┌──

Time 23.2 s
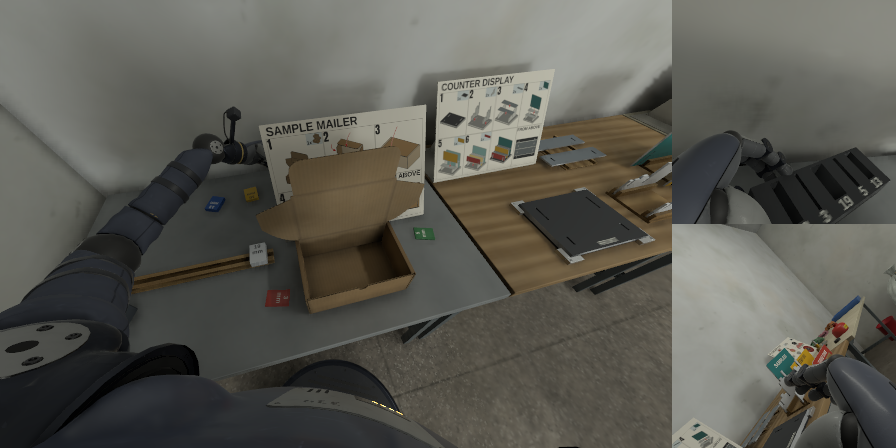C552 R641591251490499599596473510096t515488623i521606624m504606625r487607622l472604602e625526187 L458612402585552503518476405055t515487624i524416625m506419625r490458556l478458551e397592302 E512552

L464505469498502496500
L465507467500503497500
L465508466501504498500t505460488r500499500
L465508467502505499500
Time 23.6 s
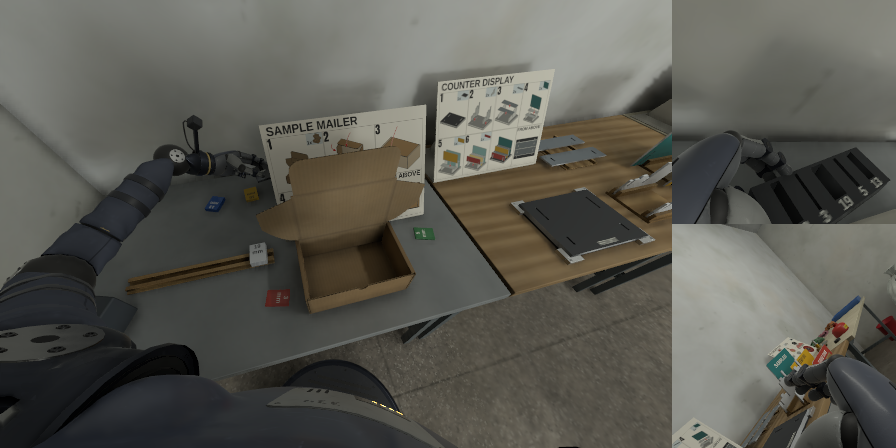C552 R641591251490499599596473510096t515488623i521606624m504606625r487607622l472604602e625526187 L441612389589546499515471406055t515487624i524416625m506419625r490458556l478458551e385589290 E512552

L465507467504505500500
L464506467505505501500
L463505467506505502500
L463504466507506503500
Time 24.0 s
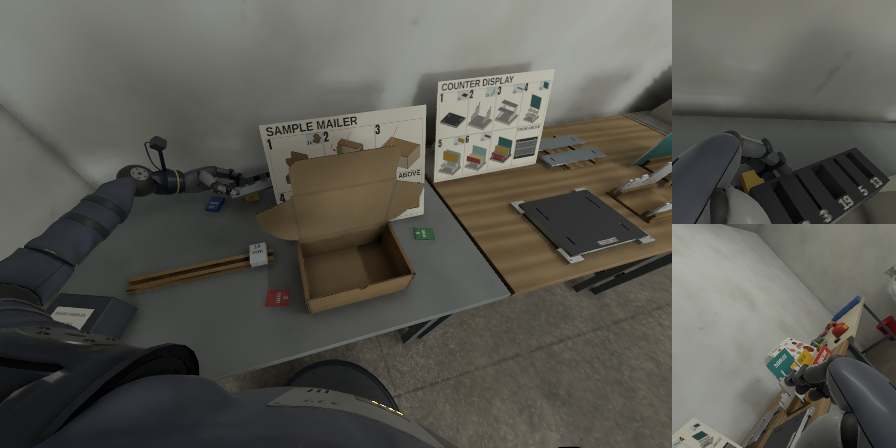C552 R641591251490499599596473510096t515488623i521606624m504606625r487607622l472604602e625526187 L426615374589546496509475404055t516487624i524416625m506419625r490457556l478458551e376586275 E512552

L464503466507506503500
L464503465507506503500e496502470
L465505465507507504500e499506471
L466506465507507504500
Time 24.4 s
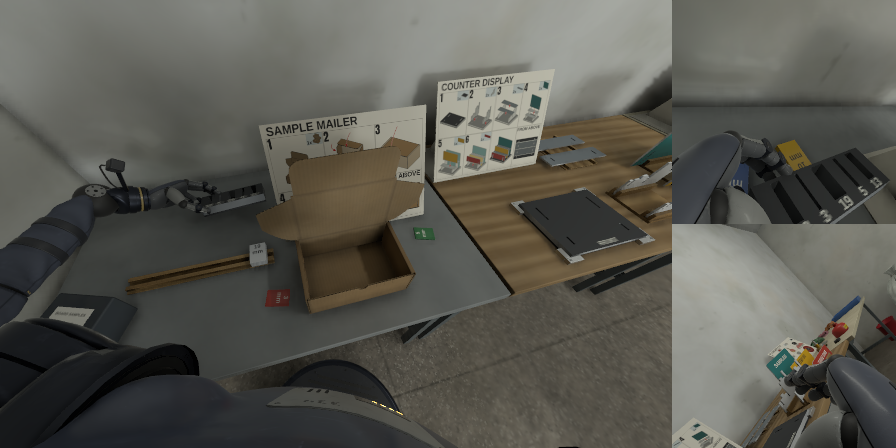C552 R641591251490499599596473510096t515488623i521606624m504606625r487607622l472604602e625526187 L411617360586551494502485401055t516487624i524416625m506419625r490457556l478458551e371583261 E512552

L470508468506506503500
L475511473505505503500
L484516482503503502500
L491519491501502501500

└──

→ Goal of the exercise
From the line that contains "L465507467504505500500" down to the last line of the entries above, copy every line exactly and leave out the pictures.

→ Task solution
L465507467504505500500
L464506467505505501500
L463505467506505502500
L463504466507506503500
Time 24.0 s
C552 R641591251490499599596473510096t515488623i521606624m504606625r487607622l472604602e625526187 L426615374589546496509475404055t516487624i524416625m506419625r490457556l478458551e376586275 E512552

L464503466507506503500
L464503465507506503500e496502470
L465505465507507504500e499506471
L466506465507507504500
Time 24.4 s
C552 R641591251490499599596473510096t515488623i521606624m504606625r487607622l472604602e625526187 L411617360586551494502485401055t516487624i524416625m506419625r490457556l478458551e371583261 E512552

L470508468506506503500
L475511473505505503500
L484516482503503502500
L491519491501502501500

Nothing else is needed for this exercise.